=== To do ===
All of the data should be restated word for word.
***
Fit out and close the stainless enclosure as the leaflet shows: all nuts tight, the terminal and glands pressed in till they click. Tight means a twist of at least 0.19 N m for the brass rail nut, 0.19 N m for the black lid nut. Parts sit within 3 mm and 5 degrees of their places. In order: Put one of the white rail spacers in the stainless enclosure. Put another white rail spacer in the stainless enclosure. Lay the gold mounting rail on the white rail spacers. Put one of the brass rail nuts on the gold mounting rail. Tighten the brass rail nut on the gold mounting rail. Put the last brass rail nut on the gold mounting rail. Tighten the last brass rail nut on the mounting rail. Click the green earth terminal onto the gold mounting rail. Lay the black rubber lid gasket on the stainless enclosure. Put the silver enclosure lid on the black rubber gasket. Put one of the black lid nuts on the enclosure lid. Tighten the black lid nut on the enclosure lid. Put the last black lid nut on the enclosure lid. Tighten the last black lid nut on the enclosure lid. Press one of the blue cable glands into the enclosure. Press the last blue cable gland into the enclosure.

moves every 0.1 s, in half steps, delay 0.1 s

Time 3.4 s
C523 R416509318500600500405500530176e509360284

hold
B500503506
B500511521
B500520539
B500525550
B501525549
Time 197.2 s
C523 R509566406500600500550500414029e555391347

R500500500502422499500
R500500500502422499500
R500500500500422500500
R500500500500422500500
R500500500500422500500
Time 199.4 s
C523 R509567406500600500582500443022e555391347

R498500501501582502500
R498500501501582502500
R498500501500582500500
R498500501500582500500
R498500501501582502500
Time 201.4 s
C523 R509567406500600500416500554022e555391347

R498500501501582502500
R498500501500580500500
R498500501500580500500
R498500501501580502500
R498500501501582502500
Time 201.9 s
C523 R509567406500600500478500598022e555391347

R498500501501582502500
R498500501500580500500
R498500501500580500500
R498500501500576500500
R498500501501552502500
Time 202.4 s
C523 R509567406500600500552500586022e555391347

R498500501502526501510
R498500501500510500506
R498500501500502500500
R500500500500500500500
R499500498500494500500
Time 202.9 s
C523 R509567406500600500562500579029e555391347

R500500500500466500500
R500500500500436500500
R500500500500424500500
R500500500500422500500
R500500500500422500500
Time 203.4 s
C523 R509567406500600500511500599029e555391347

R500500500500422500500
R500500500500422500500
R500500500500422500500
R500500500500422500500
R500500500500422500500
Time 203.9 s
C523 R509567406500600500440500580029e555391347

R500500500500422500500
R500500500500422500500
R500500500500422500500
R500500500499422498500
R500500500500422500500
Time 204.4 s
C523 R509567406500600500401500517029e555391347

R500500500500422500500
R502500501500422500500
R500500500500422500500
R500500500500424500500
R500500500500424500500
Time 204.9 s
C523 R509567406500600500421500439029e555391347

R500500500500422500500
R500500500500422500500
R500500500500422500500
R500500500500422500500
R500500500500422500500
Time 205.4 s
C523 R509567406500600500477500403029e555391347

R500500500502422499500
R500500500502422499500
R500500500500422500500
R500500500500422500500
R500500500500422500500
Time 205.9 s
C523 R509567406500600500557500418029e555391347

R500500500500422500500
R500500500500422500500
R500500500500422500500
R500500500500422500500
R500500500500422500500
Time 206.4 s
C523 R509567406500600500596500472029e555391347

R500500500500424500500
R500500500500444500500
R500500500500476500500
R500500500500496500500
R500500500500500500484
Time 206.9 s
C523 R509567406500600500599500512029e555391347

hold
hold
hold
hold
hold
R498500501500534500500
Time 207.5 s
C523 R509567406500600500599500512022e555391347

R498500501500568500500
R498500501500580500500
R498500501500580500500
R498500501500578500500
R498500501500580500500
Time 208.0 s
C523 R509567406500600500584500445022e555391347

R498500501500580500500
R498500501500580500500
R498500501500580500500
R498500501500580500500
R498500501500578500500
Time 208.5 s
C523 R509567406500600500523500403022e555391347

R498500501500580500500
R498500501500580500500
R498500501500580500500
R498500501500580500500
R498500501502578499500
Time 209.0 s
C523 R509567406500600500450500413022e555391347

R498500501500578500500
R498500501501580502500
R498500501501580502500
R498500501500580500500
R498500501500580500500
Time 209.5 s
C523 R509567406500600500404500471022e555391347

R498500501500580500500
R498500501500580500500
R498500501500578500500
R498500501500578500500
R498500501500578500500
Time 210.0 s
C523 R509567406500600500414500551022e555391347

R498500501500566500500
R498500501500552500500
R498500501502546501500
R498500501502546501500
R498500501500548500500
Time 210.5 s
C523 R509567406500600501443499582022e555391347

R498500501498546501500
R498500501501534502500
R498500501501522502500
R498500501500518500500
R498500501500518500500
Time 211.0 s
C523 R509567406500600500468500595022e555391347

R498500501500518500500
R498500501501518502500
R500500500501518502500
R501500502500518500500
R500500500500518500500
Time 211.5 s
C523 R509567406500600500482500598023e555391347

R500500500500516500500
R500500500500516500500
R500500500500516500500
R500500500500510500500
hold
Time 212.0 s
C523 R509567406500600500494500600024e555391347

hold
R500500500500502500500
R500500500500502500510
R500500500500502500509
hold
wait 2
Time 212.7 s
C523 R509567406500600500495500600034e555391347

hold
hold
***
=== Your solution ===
Fit out and close the stainless enclosure as the leaflet shows: all nuts tight, the terminal and glands pressed in till they click. Tight means a twist of at least 0.19 N m for the brass rail nut, 0.19 N m for the black lid nut. Parts sit within 3 mm and 5 degrees of their places. In order: Put one of the white rail spacers in the stainless enclosure. Put another white rail spacer in the stainless enclosure. Lay the gold mounting rail on the white rail spacers. Put one of the brass rail nuts on the gold mounting rail. Tighten the brass rail nut on the gold mounting rail. Put the last brass rail nut on the gold mounting rail. Tighten the last brass rail nut on the mounting rail. Click the green earth terminal onto the gold mounting rail. Lay the black rubber lid gasket on the stainless enclosure. Put the silver enclosure lid on the black rubber gasket. Put one of the black lid nuts on the enclosure lid. Tighten the black lid nut on the enclosure lid. Put the last black lid nut on the enclosure lid. Tighten the last black lid nut on the enclosure lid. Press one of the blue cable glands into the enclosure. Press the last blue cable gland into the enclosure.

moves every 0.1 s, in half steps, delay 0.1 s

Time 3.4 s
C523 R416509318500600500405500530176e509360284

hold
B500503506
B500511521
B500520539
B500525550
B501525549
Time 197.2 s
C523 R509566406500600500550500414029e555391347

R500500500502422499500
R500500500502422499500
R500500500500422500500
R500500500500422500500
R500500500500422500500
Time 199.4 s
C523 R509567406500600500582500443022e555391347

R498500501501582502500
R498500501501582502500
R498500501500582500500
R498500501500582500500
R498500501501582502500
Time 201.4 s
C523 R509567406500600500416500554022e555391347

R498500501501582502500
R498500501500580500500
R498500501500580500500
R498500501501580502500
R498500501501582502500
Time 201.9 s
C523 R509567406500600500478500598022e555391347

R498500501501582502500
R498500501500580500500
R498500501500580500500
R498500501500576500500
R498500501501552502500
Time 202.4 s
C523 R509567406500600500552500586022e555391347

R498500501502526501510
R498500501500510500506
R498500501500502500500
R500500500500500500500
R499500498500494500500
Time 202.9 s
C523 R509567406500600500562500579029e555391347

R500500500500466500500
R500500500500436500500
R500500500500424500500
R500500500500422500500
R500500500500422500500
Time 203.4 s
C523 R509567406500600500511500599029e555391347

R500500500500422500500
R500500500500422500500
R500500500500422500500
R500500500500422500500
R500500500500422500500
Time 203.9 s
C523 R509567406500600500440500580029e555391347

R500500500500422500500
R500500500500422500500
R500500500500422500500
R500500500499422498500
R500500500500422500500
Time 204.4 s
C523 R509567406500600500401500517029e555391347

R500500500500422500500
R502500501500422500500
R500500500500422500500
R500500500500424500500
R500500500500424500500
Time 204.9 s
C523 R509567406500600500421500439029e555391347

R500500500500422500500
R500500500500422500500
R500500500500422500500
R500500500500422500500
R500500500500422500500
Time 205.4 s
C523 R509567406500600500477500403029e555391347

R500500500502422499500
R500500500502422499500
R500500500500422500500
R500500500500422500500
R500500500500422500500
Time 205.9 s
C523 R509567406500600500557500418029e555391347

R500500500500422500500
R500500500500422500500
R500500500500422500500
R500500500500422500500
R500500500500422500500
Time 206.4 s
C523 R509567406500600500596500472029e555391347

R500500500500424500500
R500500500500444500500
R500500500500476500500
R500500500500496500500
R500500500500500500484
Time 206.9 s
C523 R509567406500600500599500512029e555391347

hold
hold
hold
hold
hold
R498500501500534500500
Time 207.5 s
C523 R509567406500600500599500512022e555391347

R498500501500568500500
R498500501500580500500
R498500501500580500500
R498500501500578500500
R498500501500580500500
Time 208.0 s
C523 R509567406500600500584500445022e555391347

R498500501500580500500
R498500501500580500500
R498500501500580500500
R498500501500580500500
R498500501500578500500
Time 208.5 s
C523 R509567406500600500523500403022e555391347

R498500501500580500500
R498500501500580500500
R498500501500580500500
R498500501500580500500
R498500501502578499500
Time 209.0 s
C523 R509567406500600500450500413022e555391347

R498500501500578500500
R498500501501580502500
R498500501501580502500
R498500501500580500500
R498500501500580500500
Time 209.5 s
C523 R509567406500600500404500471022e555391347

R498500501500580500500
R498500501500580500500
R498500501500578500500
R498500501500578500500
R498500501500578500500
Time 210.0 s
C523 R509567406500600500414500551022e555391347

R498500501500566500500
R498500501500552500500
R498500501502546501500
R498500501502546501500
R498500501500548500500
Time 210.5 s
C523 R509567406500600501443499582022e555391347

R498500501498546501500
R498500501501534502500
R498500501501522502500
R498500501500518500500
R498500501500518500500
Time 211.0 s
C523 R509567406500600500468500595022e555391347

R498500501500518500500
R498500501501518502500
R500500500501518502500
R501500502500518500500
R500500500500518500500
Time 211.5 s
C523 R509567406500600500482500598023e555391347

R500500500500516500500
R500500500500516500500
R500500500500516500500
R500500500500510500500
hold
Time 212.0 s
C523 R509567406500600500494500600024e555391347

hold
R500500500500502500500
R500500500500502500510
R500500500500502500509
hold
wait 2
Time 212.7 s
C523 R509567406500600500495500600034e555391347

hold
hold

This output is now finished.